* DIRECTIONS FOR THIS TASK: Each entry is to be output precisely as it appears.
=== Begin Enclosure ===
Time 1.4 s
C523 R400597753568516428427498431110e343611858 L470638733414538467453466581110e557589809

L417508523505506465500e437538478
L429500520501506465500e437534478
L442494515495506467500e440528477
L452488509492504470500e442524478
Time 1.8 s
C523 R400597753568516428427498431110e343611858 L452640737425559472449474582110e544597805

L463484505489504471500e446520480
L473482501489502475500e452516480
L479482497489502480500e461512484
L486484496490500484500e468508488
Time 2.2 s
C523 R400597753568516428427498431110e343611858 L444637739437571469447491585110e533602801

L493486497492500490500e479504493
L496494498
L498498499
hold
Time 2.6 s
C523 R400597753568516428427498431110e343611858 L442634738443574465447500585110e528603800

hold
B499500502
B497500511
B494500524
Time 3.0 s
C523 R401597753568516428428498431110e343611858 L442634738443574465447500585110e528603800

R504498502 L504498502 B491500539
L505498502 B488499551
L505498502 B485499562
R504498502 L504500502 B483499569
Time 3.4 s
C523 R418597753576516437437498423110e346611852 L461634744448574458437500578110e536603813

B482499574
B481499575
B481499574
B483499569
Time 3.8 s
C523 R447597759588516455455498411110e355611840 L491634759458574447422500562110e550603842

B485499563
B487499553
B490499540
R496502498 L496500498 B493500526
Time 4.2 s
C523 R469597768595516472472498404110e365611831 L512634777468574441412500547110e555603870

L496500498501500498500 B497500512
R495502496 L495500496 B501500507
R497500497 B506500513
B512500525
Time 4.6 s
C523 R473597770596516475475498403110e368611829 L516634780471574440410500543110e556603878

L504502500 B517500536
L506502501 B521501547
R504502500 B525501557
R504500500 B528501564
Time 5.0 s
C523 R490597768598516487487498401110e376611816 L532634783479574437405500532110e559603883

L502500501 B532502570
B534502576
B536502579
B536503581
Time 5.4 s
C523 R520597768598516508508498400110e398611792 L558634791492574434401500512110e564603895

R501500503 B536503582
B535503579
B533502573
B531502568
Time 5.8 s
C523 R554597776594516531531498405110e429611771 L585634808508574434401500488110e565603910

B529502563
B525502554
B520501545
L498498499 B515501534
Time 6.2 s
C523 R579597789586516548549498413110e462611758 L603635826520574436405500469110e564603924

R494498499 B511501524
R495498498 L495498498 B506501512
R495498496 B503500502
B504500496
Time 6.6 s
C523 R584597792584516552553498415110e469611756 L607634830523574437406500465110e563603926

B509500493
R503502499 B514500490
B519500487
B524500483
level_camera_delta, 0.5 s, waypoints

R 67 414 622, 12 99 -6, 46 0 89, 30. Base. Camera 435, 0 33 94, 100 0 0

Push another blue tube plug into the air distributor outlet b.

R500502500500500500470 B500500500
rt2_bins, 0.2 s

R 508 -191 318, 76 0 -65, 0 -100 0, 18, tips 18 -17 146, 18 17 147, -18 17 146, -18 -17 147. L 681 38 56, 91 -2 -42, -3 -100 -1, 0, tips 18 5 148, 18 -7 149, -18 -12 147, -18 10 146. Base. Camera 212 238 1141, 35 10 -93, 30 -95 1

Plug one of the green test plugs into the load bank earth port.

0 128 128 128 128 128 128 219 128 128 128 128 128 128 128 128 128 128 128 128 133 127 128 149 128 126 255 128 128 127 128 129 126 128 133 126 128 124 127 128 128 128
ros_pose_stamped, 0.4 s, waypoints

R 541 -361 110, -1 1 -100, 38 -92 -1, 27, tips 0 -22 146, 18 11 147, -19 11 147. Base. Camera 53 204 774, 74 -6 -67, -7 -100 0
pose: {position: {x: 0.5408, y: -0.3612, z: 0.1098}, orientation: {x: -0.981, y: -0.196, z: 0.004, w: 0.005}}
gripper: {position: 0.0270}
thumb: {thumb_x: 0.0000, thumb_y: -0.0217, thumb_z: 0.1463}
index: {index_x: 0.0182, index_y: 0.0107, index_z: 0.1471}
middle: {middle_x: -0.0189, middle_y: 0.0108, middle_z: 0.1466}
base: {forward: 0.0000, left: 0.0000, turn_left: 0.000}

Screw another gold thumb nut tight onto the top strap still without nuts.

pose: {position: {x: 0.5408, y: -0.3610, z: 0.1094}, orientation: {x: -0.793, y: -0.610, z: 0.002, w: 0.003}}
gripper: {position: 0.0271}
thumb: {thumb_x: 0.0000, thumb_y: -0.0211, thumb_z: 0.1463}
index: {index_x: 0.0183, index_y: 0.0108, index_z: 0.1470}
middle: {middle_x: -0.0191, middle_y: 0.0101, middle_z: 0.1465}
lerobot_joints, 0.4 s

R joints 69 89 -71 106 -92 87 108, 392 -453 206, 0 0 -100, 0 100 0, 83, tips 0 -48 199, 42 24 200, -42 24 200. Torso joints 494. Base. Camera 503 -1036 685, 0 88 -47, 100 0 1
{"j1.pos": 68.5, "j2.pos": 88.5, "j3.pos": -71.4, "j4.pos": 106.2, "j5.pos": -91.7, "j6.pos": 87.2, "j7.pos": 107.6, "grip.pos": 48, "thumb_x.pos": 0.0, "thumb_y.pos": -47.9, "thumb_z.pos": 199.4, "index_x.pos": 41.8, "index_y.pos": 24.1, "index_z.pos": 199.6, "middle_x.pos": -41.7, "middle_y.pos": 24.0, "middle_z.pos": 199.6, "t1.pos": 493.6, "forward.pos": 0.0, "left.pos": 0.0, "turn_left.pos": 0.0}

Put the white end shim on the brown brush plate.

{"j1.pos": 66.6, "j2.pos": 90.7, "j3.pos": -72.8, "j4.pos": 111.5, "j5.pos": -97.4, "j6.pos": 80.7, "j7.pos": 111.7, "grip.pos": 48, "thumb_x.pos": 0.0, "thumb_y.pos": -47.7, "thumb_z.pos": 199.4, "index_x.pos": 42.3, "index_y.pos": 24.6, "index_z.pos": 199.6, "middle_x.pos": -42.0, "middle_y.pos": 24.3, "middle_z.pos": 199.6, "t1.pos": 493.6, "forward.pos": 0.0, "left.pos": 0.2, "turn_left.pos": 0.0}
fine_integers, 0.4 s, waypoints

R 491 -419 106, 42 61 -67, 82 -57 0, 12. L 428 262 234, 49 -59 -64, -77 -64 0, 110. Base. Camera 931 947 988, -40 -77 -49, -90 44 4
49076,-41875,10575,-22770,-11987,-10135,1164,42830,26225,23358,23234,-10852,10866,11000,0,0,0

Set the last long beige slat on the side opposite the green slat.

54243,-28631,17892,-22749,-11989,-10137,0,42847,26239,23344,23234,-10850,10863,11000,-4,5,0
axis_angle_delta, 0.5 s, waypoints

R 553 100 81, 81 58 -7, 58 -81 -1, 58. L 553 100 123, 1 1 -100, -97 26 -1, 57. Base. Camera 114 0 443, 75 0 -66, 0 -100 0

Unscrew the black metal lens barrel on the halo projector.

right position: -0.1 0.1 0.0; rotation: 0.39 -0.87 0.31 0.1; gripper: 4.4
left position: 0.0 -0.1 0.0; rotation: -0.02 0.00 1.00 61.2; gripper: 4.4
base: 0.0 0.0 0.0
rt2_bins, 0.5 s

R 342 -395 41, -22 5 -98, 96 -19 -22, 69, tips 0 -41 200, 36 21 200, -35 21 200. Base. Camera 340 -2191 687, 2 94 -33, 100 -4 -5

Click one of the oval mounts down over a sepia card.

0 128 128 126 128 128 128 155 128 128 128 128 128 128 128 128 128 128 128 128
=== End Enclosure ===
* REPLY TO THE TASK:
Time 1.4 s
C523 R400597753568516428427498431110e343611858 L470638733414538467453466581110e557589809

L417508523505506465500e437538478
L429500520501506465500e437534478
L442494515495506467500e440528477
L452488509492504470500e442524478
Time 1.8 s
C523 R400597753568516428427498431110e343611858 L452640737425559472449474582110e544597805

L463484505489504471500e446520480
L473482501489502475500e452516480
L479482497489502480500e461512484
L486484496490500484500e468508488
Time 2.2 s
C523 R400597753568516428427498431110e343611858 L444637739437571469447491585110e533602801

L493486497492500490500e479504493
L496494498
L498498499
hold
Time 2.6 s
C523 R400597753568516428427498431110e343611858 L442634738443574465447500585110e528603800

hold
B499500502
B497500511
B494500524
Time 3.0 s
C523 R401597753568516428428498431110e343611858 L442634738443574465447500585110e528603800

R504498502 L504498502 B491500539
L505498502 B488499551
L505498502 B485499562
R504498502 L504500502 B483499569
Time 3.4 s
C523 R418597753576516437437498423110e346611852 L461634744448574458437500578110e536603813

B482499574
B481499575
B481499574
B483499569
Time 3.8 s
C523 R447597759588516455455498411110e355611840 L491634759458574447422500562110e550603842

B485499563
B487499553
B490499540
R496502498 L496500498 B493500526
Time 4.2 s
C523 R469597768595516472472498404110e365611831 L512634777468574441412500547110e555603870

L496500498501500498500 B497500512
R495502496 L495500496 B501500507
R497500497 B506500513
B512500525
Time 4.6 s
C523 R473597770596516475475498403110e368611829 L516634780471574440410500543110e556603878

L504502500 B517500536
L506502501 B521501547
R504502500 B525501557
R504500500 B528501564
Time 5.0 s
C523 R490597768598516487487498401110e376611816 L532634783479574437405500532110e559603883

L502500501 B532502570
B534502576
B536502579
B536503581
Time 5.4 s
C523 R520597768598516508508498400110e398611792 L558634791492574434401500512110e564603895

R501500503 B536503582
B535503579
B533502573
B531502568
Time 5.8 s
C523 R554597776594516531531498405110e429611771 L585634808508574434401500488110e565603910

B529502563
B525502554
B520501545
L498498499 B515501534
Time 6.2 s
C523 R579597789586516548549498413110e462611758 L603635826520574436405500469110e564603924

R494498499 B511501524
R495498498 L495498498 B506501512
R495498496 B503500502
B504500496
Time 6.6 s
C523 R584597792584516552553498415110e469611756 L607634830523574437406500465110e563603926

B509500493
R503502499 B514500490
B519500487
B524500483
level_camera_delta, 0.5 s, waypoints

R 67 414 622, 12 99 -6, 46 0 89, 30. Base. Camera 435, 0 33 94, 100 0 0

Push another blue tube plug into the air distributor outlet b.

R500502500500500500470 B500500500
rt2_bins, 0.2 s

R 508 -191 318, 76 0 -65, 0 -100 0, 18, tips 18 -17 146, 18 17 147, -18 17 146, -18 -17 147. L 681 38 56, 91 -2 -42, -3 -100 -1, 0, tips 18 5 148, 18 -7 149, -18 -12 147, -18 10 146. Base. Camera 212 238 1141, 35 10 -93, 30 -95 1

Plug one of the green test plugs into the load bank earth port.

0 128 128 128 128 128 128 219 128 128 128 128 128 128 128 128 128 128 128 128 133 127 128 149 128 126 255 128 128 127 128 129 126 128 133 126 128 124 127 128 128 128
ros_pose_stamped, 0.4 s, waypoints

R 541 -361 110, -1 1 -100, 38 -92 -1, 27, tips 0 -22 146, 18 11 147, -19 11 147. Base. Camera 53 204 774, 74 -6 -67, -7 -100 0
pose: {position: {x: 0.5408, y: -0.3612, z: 0.1098}, orientation: {x: -0.981, y: -0.196, z: 0.004, w: 0.005}}
gripper: {position: 0.0270}
thumb: {thumb_x: 0.0000, thumb_y: -0.0217, thumb_z: 0.1463}
index: {index_x: 0.0182, index_y: 0.0107, index_z: 0.1471}
middle: {middle_x: -0.0189, middle_y: 0.0108, middle_z: 0.1466}
base: {forward: 0.0000, left: 0.0000, turn_left: 0.000}

Screw another gold thumb nut tight onto the top strap still without nuts.

pose: {position: {x: 0.5408, y: -0.3610, z: 0.1094}, orientation: {x: -0.793, y: -0.610, z: 0.002, w: 0.003}}
gripper: {position: 0.0271}
thumb: {thumb_x: 0.0000, thumb_y: -0.0211, thumb_z: 0.1463}
index: {index_x: 0.0183, index_y: 0.0108, index_z: 0.1470}
middle: {middle_x: -0.0191, middle_y: 0.0101, middle_z: 0.1465}
lerobot_joints, 0.4 s

R joints 69 89 -71 106 -92 87 108, 392 -453 206, 0 0 -100, 0 100 0, 83, tips 0 -48 199, 42 24 200, -42 24 200. Torso joints 494. Base. Camera 503 -1036 685, 0 88 -47, 100 0 1
{"j1.pos": 68.5, "j2.pos": 88.5, "j3.pos": -71.4, "j4.pos": 106.2, "j5.pos": -91.7, "j6.pos": 87.2, "j7.pos": 107.6, "grip.pos": 48, "thumb_x.pos": 0.0, "thumb_y.pos": -47.9, "thumb_z.pos": 199.4, "index_x.pos": 41.8, "index_y.pos": 24.1, "index_z.pos": 199.6, "middle_x.pos": -41.7, "middle_y.pos": 24.0, "middle_z.pos": 199.6, "t1.pos": 493.6, "forward.pos": 0.0, "left.pos": 0.0, "turn_left.pos": 0.0}

Put the white end shim on the brown brush plate.

{"j1.pos": 66.6, "j2.pos": 90.7, "j3.pos": -72.8, "j4.pos": 111.5, "j5.pos": -97.4, "j6.pos": 80.7, "j7.pos": 111.7, "grip.pos": 48, "thumb_x.pos": 0.0, "thumb_y.pos": -47.7, "thumb_z.pos": 199.4, "index_x.pos": 42.3, "index_y.pos": 24.6, "index_z.pos": 199.6, "middle_x.pos": -42.0, "middle_y.pos": 24.3, "middle_z.pos": 199.6, "t1.pos": 493.6, "forward.pos": 0.0, "left.pos": 0.2, "turn_left.pos": 0.0}
fine_integers, 0.4 s, waypoints

R 491 -419 106, 42 61 -67, 82 -57 0, 12. L 428 262 234, 49 -59 -64, -77 -64 0, 110. Base. Camera 931 947 988, -40 -77 -49, -90 44 4
49076,-41875,10575,-22770,-11987,-10135,1164,42830,26225,23358,23234,-10852,10866,11000,0,0,0

Set the last long beige slat on the side opposite the green slat.

54243,-28631,17892,-22749,-11989,-10137,0,42847,26239,23344,23234,-10850,10863,11000,-4,5,0
axis_angle_delta, 0.5 s, waypoints

R 553 100 81, 81 58 -7, 58 -81 -1, 58. L 553 100 123, 1 1 -100, -97 26 -1, 57. Base. Camera 114 0 443, 75 0 -66, 0 -100 0

Unscrew the black metal lens barrel on the halo projector.

right position: -0.1 0.1 0.0; rotation: 0.39 -0.87 0.31 0.1; gripper: 4.4
left position: 0.0 -0.1 0.0; rotation: -0.02 0.00 1.00 61.2; gripper: 4.4
base: 0.0 0.0 0.0
rt2_bins, 0.5 s

R 342 -395 41, -22 5 -98, 96 -19 -22, 69, tips 0 -41 200, 36 21 200, -35 21 200. Base. Camera 340 -2191 687, 2 94 -33, 100 -4 -5

Click one of the oval mounts down over a sepia card.

0 128 128 126 128 128 128 155 128 128 128 128 128 128 128 128 128 128 128 128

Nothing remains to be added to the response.